We analyze the accuracy of emotion analysis of natural language processing deep learning model and propose to use it for emotional content development. After looking at the outline of the GPT-3 model, about 6,000 pieces of dialogue data provided by Aihub were input to 9 emotion categories: 'joy', 'sadness', 'fear', 'anger', 'disgust', and 'surprise'. ', 'interest', 'boredom', and 'pain'. Performance evaluation was conducted using the evaluation indices of accuracy, precision, recall, and F1-score, which are evaluation methods for natural language processing models. As a result of the emotion analysis, the accuracy was over 91%, and in the case of precision, 'fear' and 'pain' showed low values. In the case of reproducibility, a low value was shown in negative emotions, and in the case of 'disgust' in particular, an error appeared due to the lack of data.
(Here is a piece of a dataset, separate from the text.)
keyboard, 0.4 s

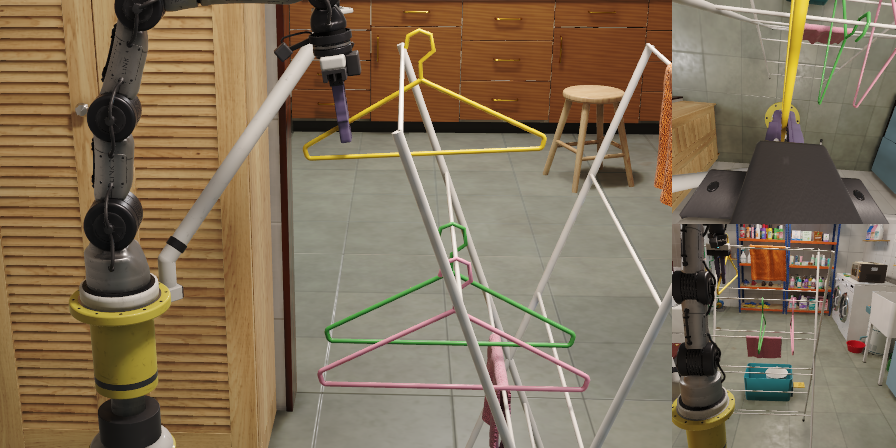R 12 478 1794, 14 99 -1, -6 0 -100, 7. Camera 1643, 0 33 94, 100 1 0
In the case of previous studies, emotion analysis was mainly used only for polarity analysis divided into positive, negative, and neutral, and there was a limitation in that it was used only in the feedback stage due to its nature. We expand emotion analysis into 9 categories and suggest its use in the development of emotional content considering it from the planning stage. It is expected that more accurate results can be obtained if emotion analysis is performed by additionally collecting more diverse daily conversations through follow-up research.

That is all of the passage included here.